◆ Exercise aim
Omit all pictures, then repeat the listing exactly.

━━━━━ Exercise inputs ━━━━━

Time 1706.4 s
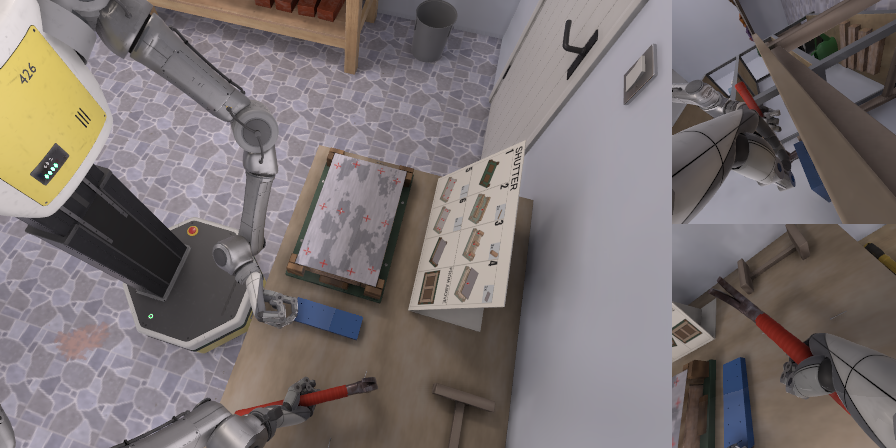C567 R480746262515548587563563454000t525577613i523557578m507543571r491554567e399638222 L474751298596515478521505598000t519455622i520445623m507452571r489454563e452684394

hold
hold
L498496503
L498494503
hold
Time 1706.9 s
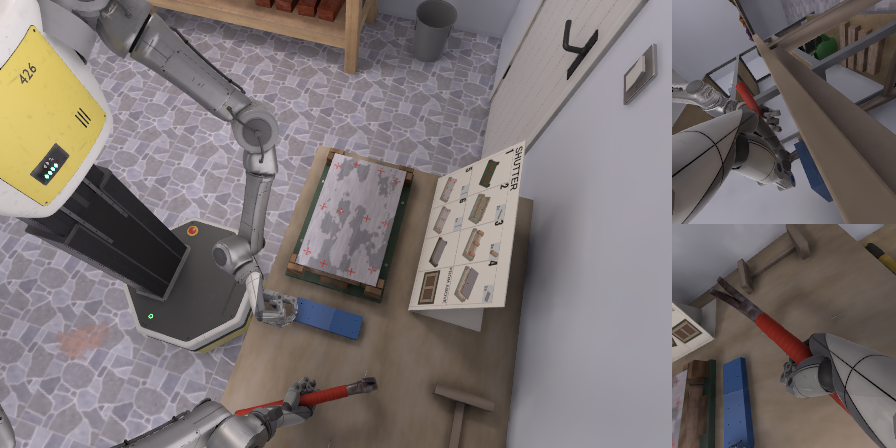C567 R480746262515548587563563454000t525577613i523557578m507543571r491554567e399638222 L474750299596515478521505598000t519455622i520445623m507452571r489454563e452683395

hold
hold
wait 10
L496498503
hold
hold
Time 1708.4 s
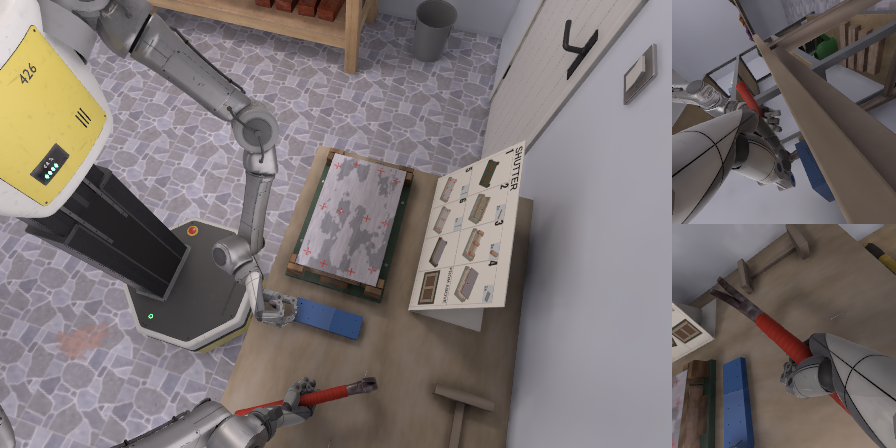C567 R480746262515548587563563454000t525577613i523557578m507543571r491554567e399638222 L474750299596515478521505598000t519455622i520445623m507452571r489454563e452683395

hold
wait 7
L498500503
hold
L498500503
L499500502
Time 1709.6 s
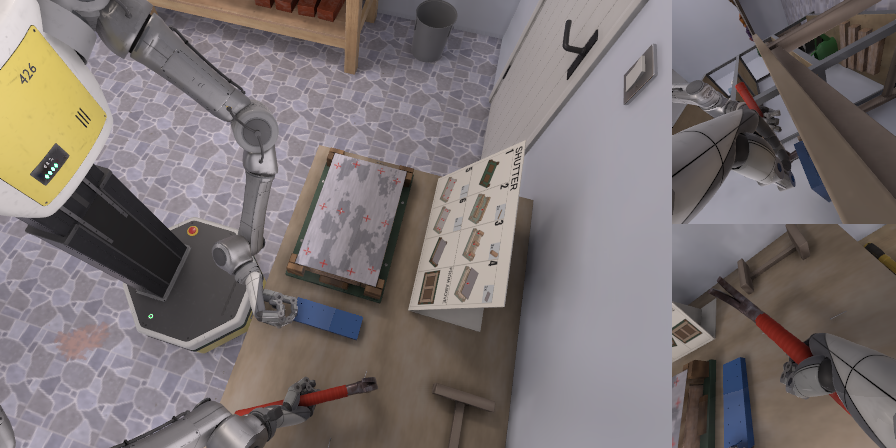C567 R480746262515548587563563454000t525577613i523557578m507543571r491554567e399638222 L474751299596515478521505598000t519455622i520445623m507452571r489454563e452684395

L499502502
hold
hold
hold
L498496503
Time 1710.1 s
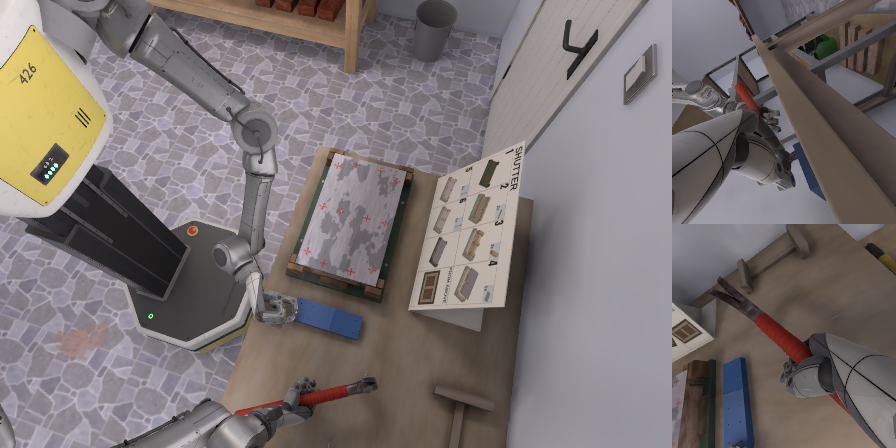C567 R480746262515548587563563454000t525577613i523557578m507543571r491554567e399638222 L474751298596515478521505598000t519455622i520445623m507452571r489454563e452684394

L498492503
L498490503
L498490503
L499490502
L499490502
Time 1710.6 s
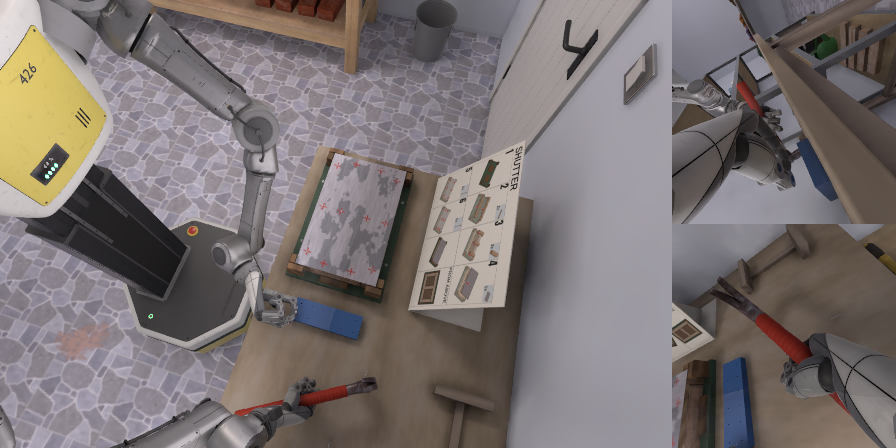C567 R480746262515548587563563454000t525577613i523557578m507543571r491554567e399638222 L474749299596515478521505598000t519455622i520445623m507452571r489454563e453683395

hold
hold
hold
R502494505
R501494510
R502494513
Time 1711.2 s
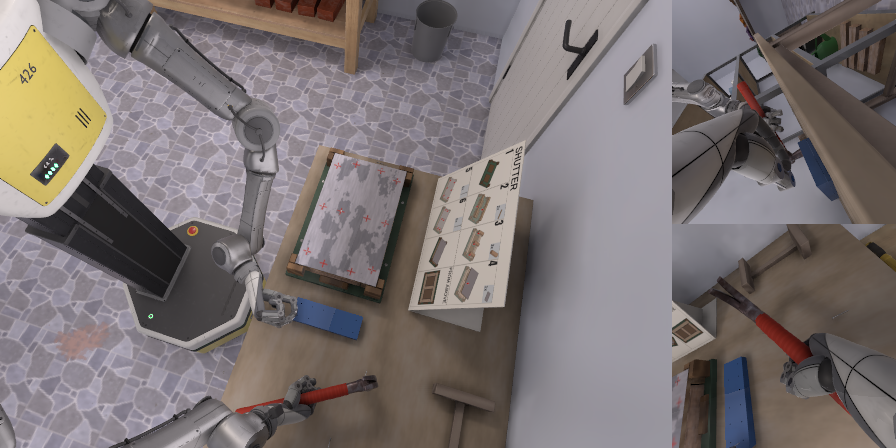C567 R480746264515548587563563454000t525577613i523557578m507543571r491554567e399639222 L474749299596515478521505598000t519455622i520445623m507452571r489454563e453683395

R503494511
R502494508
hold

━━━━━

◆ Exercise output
Time 1706.4 s
C567 R480746262515548587563563454000t525577613i523557578m507543571r491554567e399638222 L474751298596515478521505598000t519455622i520445623m507452571r489454563e452684394

hold
hold
L498496503
L498494503
hold
Time 1706.9 s
C567 R480746262515548587563563454000t525577613i523557578m507543571r491554567e399638222 L474750299596515478521505598000t519455622i520445623m507452571r489454563e452683395

hold
hold
wait 10
L496498503
hold
hold
Time 1708.4 s
C567 R480746262515548587563563454000t525577613i523557578m507543571r491554567e399638222 L474750299596515478521505598000t519455622i520445623m507452571r489454563e452683395

hold
wait 7
L498500503
hold
L498500503
L499500502
Time 1709.6 s
C567 R480746262515548587563563454000t525577613i523557578m507543571r491554567e399638222 L474751299596515478521505598000t519455622i520445623m507452571r489454563e452684395

L499502502
hold
hold
hold
L498496503
Time 1710.1 s
C567 R480746262515548587563563454000t525577613i523557578m507543571r491554567e399638222 L474751298596515478521505598000t519455622i520445623m507452571r489454563e452684394

L498492503
L498490503
L498490503
L499490502
L499490502
Time 1710.6 s
C567 R480746262515548587563563454000t525577613i523557578m507543571r491554567e399638222 L474749299596515478521505598000t519455622i520445623m507452571r489454563e453683395

hold
hold
hold
R502494505
R501494510
R502494513
Time 1711.2 s
C567 R480746264515548587563563454000t525577613i523557578m507543571r491554567e399639222 L474749299596515478521505598000t519455622i520445623m507452571r489454563e453683395

R503494511
R502494508
hold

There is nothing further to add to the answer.